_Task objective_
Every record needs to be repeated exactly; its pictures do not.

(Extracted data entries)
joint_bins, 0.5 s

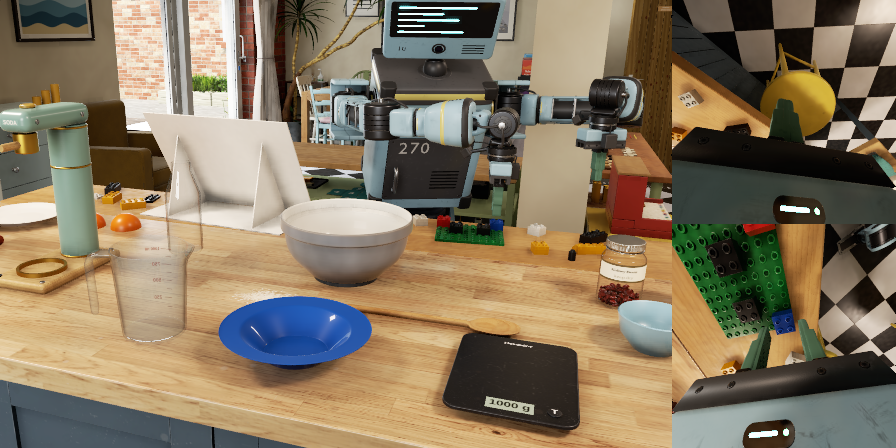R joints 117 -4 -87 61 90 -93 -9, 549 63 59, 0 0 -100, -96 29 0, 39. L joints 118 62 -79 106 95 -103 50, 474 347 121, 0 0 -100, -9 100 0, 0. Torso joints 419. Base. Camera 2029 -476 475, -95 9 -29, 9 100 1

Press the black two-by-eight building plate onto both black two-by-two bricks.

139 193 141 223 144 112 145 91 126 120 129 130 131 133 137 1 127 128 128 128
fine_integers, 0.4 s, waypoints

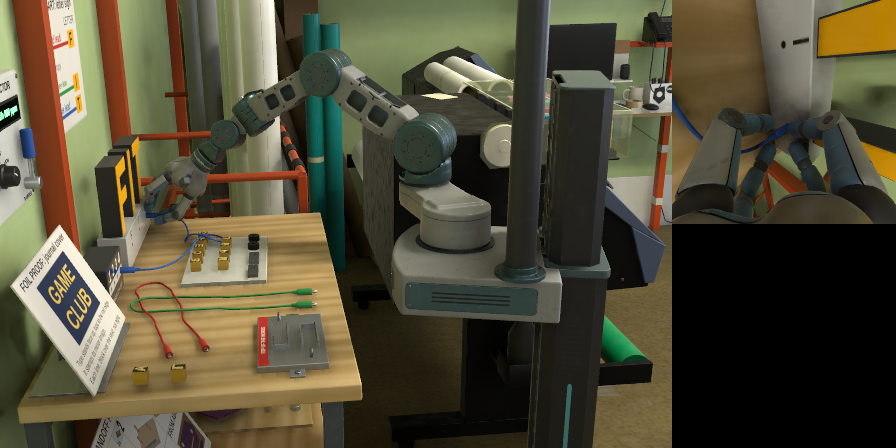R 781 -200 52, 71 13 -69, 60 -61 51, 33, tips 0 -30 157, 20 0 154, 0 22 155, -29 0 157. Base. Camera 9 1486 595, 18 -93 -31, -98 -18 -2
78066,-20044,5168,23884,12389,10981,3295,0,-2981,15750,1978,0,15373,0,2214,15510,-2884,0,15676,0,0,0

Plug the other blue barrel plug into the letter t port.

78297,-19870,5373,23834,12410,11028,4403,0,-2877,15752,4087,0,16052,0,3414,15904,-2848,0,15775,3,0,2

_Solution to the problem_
joint_bins, 0.5 s

R joints 117 -4 -87 61 90 -93 -9, 549 63 59, 0 0 -100, -96 29 0, 39. L joints 118 62 -79 106 95 -103 50, 474 347 121, 0 0 -100, -9 100 0, 0. Torso joints 419. Base. Camera 2029 -476 475, -95 9 -29, 9 100 1

Press the black two-by-eight building plate onto both black two-by-two bricks.

139 193 141 223 144 112 145 91 126 120 129 130 131 133 137 1 127 128 128 128
fine_integers, 0.4 s, waypoints

R 781 -200 52, 71 13 -69, 60 -61 51, 33, tips 0 -30 157, 20 0 154, 0 22 155, -29 0 157. Base. Camera 9 1486 595, 18 -93 -31, -98 -18 -2
78066,-20044,5168,23884,12389,10981,3295,0,-2981,15750,1978,0,15373,0,2214,15510,-2884,0,15676,0,0,0

Plug the other blue barrel plug into the letter t port.

78297,-19870,5373,23834,12410,11028,4403,0,-2877,15752,4087,0,16052,0,3414,15904,-2848,0,15775,3,0,2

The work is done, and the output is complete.